Simply electing not to register for any additional games is the best he can do. And if he busts  out of a few in brutal, tilt-inducing fashion, it can be very easy to throw in the towel in his  remaining games, making loose and reckless plays without regard to simple concepts such as ICM.

In a nutshell, it means playing substandard poker on purpose. Not because he isn’t a good player, but rather because he is not mentally or emotionally strong enough to handle the swings inherent in sit-and-gos. Sure, it sucks to get unlucky at the tables, but the logic that says, ‘Well my opponents are getting rewarded for playing like donks, why don’t I try it?’ is absurd. Stop yourself before you fall into that trap.

The solution

Embrace the fact that every setback has an opportunity attached. Sure, you might have busted out of 20 straight games without a cash, but that is no reason to give up focus. Plenty of good players would tilt off the rest of their money, but this is an opportunity for you to prove your mental strength by salvaging what’s left of the session.

The legendary Chip Reese famously claimed that his greatest accomplishment in poker was not a win, but enduring a remarkably bad run with ‘only’ $1.5m in losses when most people would have lost a whole lot more.

Be honest with yourself: even if you think you are playing perfectly and that the bad luck can’t continue forever, there’s no harm in winding down your session and taking the rest of the day off. There is no need to swim against the tide. Go outside, have a beer, see some friends. This might be the most +EV decision you could make. The games will still be there tomorrow, and  you can then approach them with a clear head and yesterday’s write-off nothing but a memory.

Checking your balance

One habit that can induce suboptimal play is the constant checking of your account balance or Hold’em Manager results tab in the middle of a session.

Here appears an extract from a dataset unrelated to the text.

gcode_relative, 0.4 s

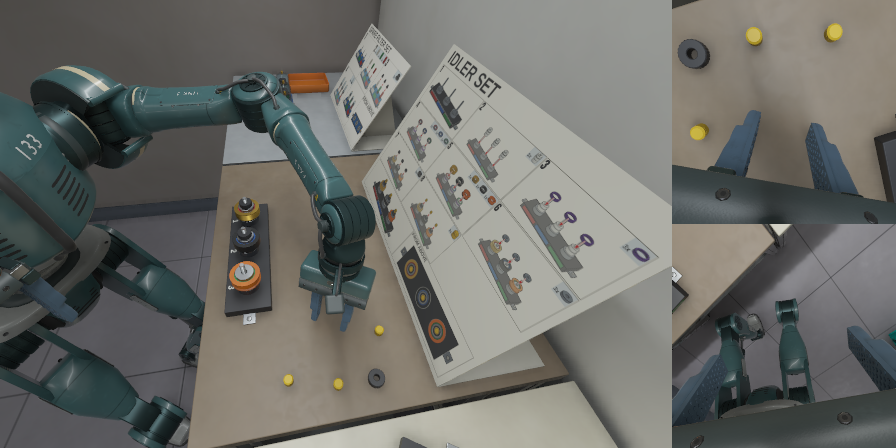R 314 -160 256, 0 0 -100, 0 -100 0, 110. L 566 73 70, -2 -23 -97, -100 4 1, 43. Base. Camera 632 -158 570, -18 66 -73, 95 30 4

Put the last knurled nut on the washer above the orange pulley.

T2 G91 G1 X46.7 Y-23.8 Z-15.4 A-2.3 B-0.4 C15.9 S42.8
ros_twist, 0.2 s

There is little upside, and a big  potential downside, to this practice.

Firstly, if you are playing well, making some big bucks and are in your groove, just keep doing what you are doing. Checking your results mid-session can only make you take your foot off the pedal. And if your session is going badly, there is a possibility that you will start getting tilted and spew off your remaining buy-ins.

If you are still involved in games then resolve to analyse your session at the end, not during  play. The session is still salvageable and anything that could take your eye off the ball when you have cash in play is certainly -EV.